初め京極家、次に戸田家に出仕し、後に4代将軍徳川家綱付きの御年寄矢島局の養子であった矢島治太夫の養女に迎えられた。そして宝永元年(1704年)には徳川綱豊(後に家宣)の桜田御殿に出仕するようになった。

やがて喜世は綱豊から寵愛を受ける。その年の12月には5代将軍徳川綱吉の養嗣に綱豊が迎えられ、江戸城西の丸に入ることになり、正室近衛熙子や喜世らの側室も西の丸に同行した。

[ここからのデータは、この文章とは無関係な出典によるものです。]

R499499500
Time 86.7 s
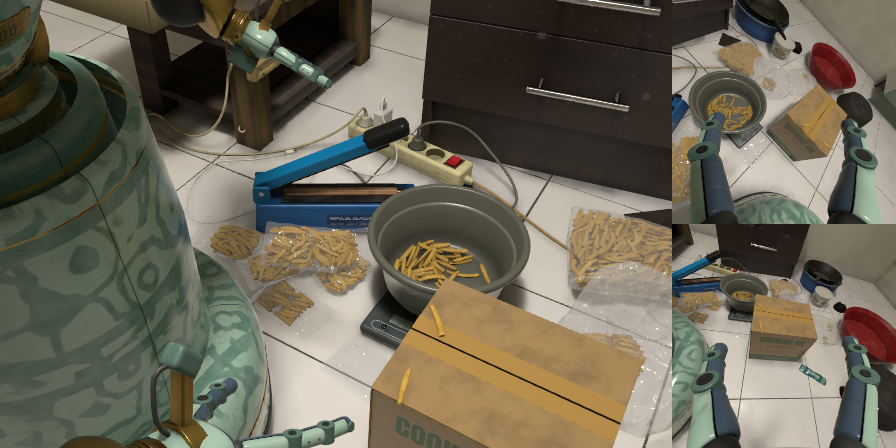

宝永6年(1709年)には綱豊が家宣となり6代将軍に就任する。同年7月、喜世は男児(家宣の四男)を出産、鍋松と名付けられた。後の家継である。喜世も左京の局と呼ばれるようになった。また、右近の方(お古牟の方)が「一のお部屋様」、新典侍(お須免の方)が「二のお部屋様」と称されたのにならい、左京の方は「三のお部屋様」とも呼ばれた。この時、家宣には大五郎(家宣の三男)という側室の須免が産んだ子がいたが、宝永7年(1710年)に大五郎が3歳で急逝した。その2年後の正徳2年(1712年)10月に家宣が死去し、喜世は落飾して月光院と号した。大奥での順位は、先代御台所であり従一位の天英院(近衛熙子)が首座となり、月光院は次席となる[1]。翌正徳3年(1713年)、家継に将軍宣下。月光院は従三位の位を賜った。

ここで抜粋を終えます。